Here was I,
placed by strange circumstances in command of two vessels, a
schooner and a barque, and without the power or skill to take
either of them into port--not knowing, indeed, where a port could
be found. Had Davie Flett, Peter, and Jerry still been with me on
the Falcon, we might have taken the Pilgrim to Stromness; we might
also have given to her crew, or what remained of them, the decent
burial for which they had waited so long. But, as things stood, I
should have been thankful if I could have simply foreseen the
possibility of getting out of my position of difficulty, regardless
of either vessel. The sight of those dead bodies on the Pilgrim had
made me utterly downcast. Their terrible fate had suggested to me
the uncertainty of my own.
When I had taken some breakfast, I again went aboard the Pilgrim.
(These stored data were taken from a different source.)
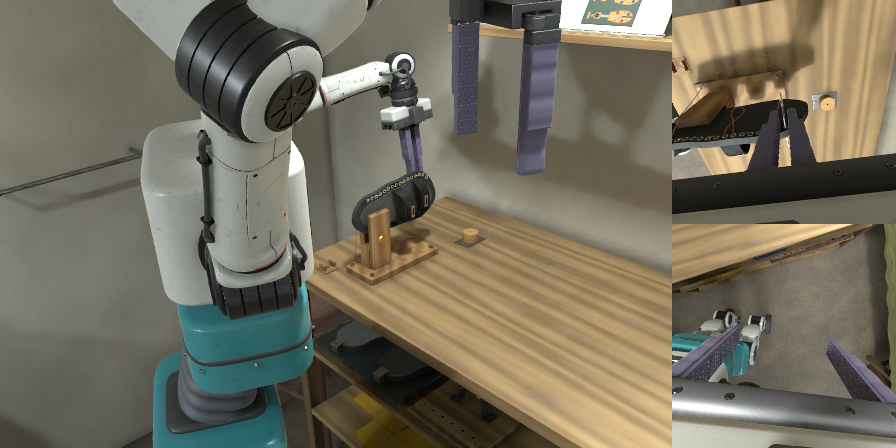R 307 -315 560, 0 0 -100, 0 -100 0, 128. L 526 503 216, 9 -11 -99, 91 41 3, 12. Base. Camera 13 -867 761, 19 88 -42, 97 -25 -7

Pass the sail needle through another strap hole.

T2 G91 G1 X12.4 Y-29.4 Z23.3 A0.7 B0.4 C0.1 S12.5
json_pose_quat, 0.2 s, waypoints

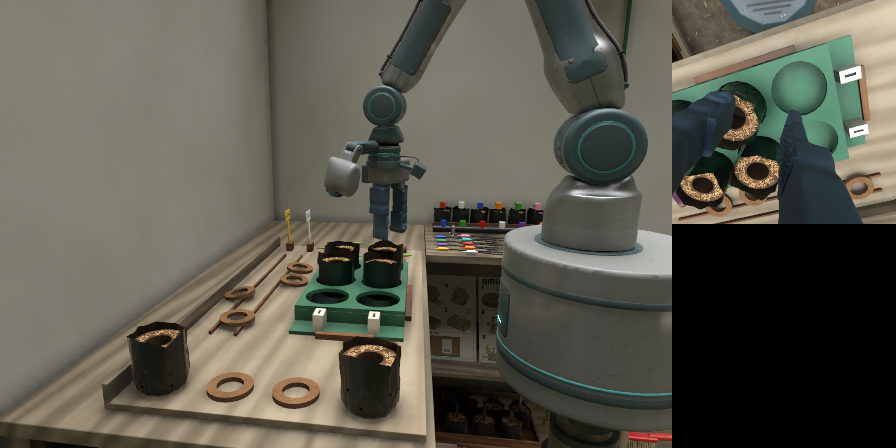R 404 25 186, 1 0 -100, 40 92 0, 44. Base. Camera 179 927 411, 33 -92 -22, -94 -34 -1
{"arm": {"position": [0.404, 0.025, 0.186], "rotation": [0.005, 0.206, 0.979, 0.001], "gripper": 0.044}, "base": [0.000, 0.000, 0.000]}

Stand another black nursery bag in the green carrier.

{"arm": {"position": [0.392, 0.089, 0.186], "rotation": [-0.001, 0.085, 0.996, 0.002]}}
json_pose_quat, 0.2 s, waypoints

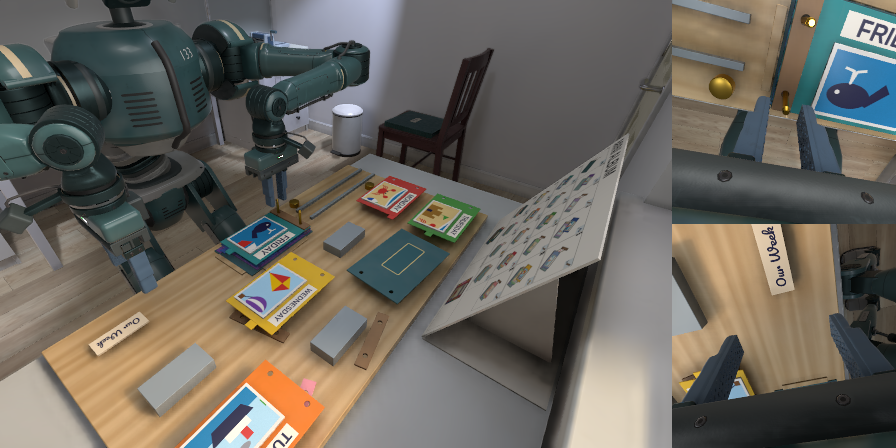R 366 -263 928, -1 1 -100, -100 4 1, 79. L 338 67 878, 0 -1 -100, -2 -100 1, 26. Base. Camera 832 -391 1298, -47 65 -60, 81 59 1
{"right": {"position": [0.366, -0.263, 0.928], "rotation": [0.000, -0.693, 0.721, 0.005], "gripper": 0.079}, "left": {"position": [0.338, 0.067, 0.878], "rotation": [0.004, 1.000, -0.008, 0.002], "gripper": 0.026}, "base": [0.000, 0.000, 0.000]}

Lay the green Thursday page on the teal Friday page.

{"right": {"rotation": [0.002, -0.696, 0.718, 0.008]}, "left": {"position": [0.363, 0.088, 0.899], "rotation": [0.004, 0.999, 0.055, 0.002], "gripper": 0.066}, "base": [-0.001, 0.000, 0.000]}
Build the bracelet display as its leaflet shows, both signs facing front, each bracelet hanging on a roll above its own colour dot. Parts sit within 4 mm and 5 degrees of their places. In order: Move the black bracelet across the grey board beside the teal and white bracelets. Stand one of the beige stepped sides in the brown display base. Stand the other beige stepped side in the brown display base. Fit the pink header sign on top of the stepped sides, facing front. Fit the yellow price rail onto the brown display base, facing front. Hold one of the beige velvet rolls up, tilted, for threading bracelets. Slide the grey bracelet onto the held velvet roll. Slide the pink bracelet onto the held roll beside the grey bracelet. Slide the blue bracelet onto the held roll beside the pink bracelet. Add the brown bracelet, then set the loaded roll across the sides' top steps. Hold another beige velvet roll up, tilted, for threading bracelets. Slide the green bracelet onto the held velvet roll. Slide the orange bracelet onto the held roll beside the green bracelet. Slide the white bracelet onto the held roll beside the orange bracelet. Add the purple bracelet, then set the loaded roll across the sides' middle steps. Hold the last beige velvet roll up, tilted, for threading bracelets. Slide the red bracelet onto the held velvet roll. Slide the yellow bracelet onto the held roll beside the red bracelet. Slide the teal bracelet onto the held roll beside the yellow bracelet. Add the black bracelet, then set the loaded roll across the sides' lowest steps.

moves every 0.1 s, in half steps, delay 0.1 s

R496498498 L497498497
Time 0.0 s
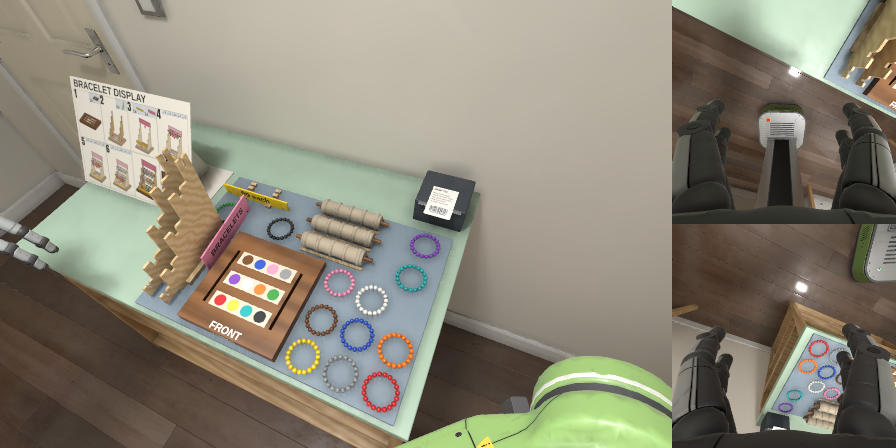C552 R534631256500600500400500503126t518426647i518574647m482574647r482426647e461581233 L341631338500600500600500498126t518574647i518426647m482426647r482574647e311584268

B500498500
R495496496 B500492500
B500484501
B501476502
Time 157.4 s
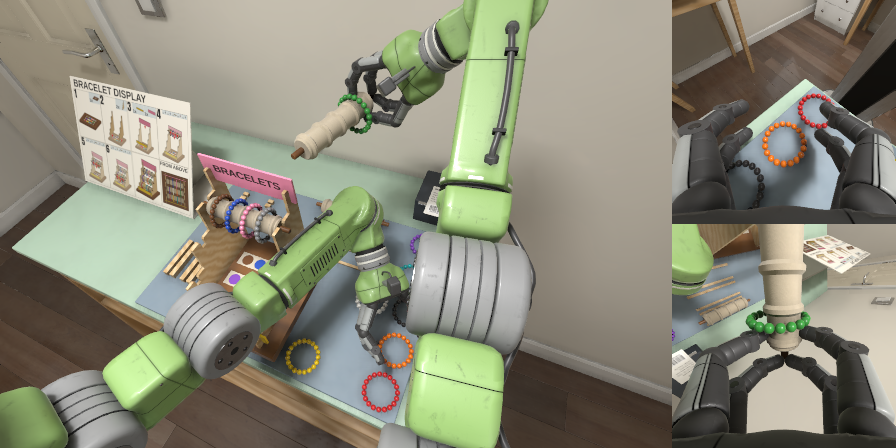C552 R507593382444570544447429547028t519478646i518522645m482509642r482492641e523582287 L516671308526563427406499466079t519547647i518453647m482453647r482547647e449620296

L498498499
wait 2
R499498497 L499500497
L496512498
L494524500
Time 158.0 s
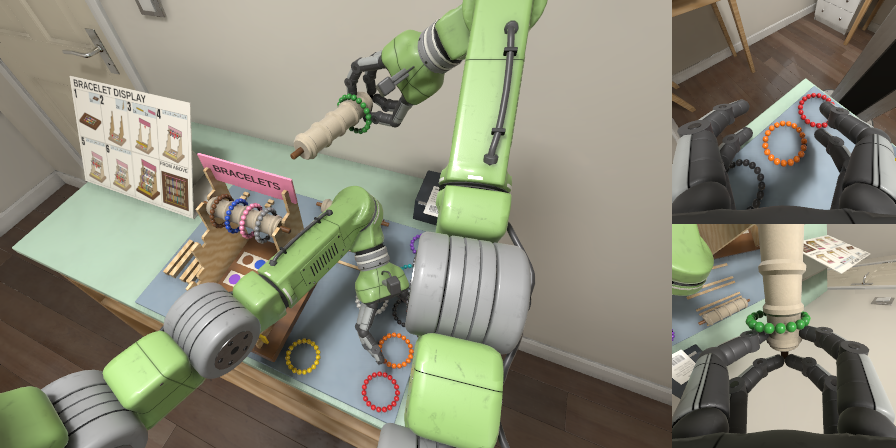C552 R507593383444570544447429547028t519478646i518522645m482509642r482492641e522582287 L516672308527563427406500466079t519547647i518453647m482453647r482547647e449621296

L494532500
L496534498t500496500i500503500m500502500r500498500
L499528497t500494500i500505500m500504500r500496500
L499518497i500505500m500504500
I
discovered that her cargo consisted for the most part of sulphur.
Now, sulphur I knew to be a product of Iceland, and I judged from
this that the ship had touched at that northern island.
I went into the chart room. A couple of charts were spread out on a
couch. One of them was a chart of the north of Scotland, including
the Orkney and Shetland Islands; the second was a continuation of
the first, and gave the whole coast of Iceland and the sea beyond
as high as the seventy-seventh degree of north latitude.